In: Statistics and Probability
The standard project is to use multiple regression analysis to analyze a data set. The data set is a study of student persistent enrolling in the next semester based on Gender, Age, GPA, a 22 questionnaire on self-efficacy, and student enrollment status.
The educational researcher wants to study the relationship between student enrollment status as it relates to gender, age, GPA, and the total response to a 22 questionnaire survey.

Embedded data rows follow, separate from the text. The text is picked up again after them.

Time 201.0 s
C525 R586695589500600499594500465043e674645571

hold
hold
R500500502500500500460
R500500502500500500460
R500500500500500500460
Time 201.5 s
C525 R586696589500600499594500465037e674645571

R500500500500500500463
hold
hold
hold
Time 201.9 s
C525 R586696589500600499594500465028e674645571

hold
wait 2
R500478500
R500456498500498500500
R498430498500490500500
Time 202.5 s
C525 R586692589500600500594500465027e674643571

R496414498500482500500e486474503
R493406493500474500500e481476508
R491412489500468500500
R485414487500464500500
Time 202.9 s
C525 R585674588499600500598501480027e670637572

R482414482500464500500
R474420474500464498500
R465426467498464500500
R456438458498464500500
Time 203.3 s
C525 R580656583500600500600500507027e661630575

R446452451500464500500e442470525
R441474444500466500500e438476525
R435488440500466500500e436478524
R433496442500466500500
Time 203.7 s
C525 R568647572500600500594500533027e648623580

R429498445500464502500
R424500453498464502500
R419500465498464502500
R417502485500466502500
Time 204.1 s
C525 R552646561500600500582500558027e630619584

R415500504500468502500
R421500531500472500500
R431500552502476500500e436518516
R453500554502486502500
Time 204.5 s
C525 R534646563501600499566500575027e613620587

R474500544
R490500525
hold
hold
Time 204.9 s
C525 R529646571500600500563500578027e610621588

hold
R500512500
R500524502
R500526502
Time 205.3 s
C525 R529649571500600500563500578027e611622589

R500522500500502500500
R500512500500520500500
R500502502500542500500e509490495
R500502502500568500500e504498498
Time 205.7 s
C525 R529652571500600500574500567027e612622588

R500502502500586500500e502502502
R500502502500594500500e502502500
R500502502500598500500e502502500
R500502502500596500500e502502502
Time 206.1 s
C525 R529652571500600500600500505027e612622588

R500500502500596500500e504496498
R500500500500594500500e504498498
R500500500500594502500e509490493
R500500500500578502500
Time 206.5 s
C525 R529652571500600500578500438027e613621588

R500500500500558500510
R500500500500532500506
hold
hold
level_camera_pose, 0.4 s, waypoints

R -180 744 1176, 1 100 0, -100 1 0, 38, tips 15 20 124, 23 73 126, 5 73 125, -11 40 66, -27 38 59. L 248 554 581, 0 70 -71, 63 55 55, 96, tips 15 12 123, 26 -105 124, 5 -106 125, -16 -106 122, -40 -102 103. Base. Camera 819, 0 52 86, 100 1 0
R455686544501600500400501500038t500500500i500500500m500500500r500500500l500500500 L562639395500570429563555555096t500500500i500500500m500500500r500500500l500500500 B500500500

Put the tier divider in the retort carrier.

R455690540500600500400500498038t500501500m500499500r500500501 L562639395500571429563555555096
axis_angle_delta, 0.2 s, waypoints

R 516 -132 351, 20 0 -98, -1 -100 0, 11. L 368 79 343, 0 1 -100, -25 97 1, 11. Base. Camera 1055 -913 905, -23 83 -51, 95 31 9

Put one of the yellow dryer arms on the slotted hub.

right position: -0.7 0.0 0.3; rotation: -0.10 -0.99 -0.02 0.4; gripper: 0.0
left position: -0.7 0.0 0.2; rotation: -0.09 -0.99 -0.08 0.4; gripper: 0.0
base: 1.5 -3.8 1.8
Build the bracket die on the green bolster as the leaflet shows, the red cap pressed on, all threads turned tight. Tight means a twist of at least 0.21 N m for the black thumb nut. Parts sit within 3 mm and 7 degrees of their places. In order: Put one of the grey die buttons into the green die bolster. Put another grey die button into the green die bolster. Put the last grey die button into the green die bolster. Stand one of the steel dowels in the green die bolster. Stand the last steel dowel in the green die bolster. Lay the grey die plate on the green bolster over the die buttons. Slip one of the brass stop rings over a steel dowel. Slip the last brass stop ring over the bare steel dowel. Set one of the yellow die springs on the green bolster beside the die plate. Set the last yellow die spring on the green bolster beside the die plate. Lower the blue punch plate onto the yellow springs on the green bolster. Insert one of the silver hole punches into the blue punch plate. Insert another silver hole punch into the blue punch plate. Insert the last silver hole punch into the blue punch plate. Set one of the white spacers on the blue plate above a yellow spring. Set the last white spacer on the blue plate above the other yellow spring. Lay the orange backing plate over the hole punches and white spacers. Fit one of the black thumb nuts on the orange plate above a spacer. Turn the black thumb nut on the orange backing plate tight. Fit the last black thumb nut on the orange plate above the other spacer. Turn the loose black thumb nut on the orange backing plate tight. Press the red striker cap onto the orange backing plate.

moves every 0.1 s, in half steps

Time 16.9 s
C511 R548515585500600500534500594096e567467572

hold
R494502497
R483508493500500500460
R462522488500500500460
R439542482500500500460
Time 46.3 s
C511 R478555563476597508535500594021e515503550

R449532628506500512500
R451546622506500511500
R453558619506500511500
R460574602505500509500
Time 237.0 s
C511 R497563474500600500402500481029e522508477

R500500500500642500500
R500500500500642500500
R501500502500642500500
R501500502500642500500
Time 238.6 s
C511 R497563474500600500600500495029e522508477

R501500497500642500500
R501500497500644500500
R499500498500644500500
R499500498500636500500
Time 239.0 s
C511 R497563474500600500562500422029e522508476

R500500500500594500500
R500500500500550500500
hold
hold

a. The estimated multiple regression analysis equation. b. Does the model work? Research this question, use the Significance F value and compare it using p-value. c. How well does the model work? Research this question using p-values and R Square. d. Which variables contribute to the model? Research this question using p-values. e. General interpretation of the data and the data analysis.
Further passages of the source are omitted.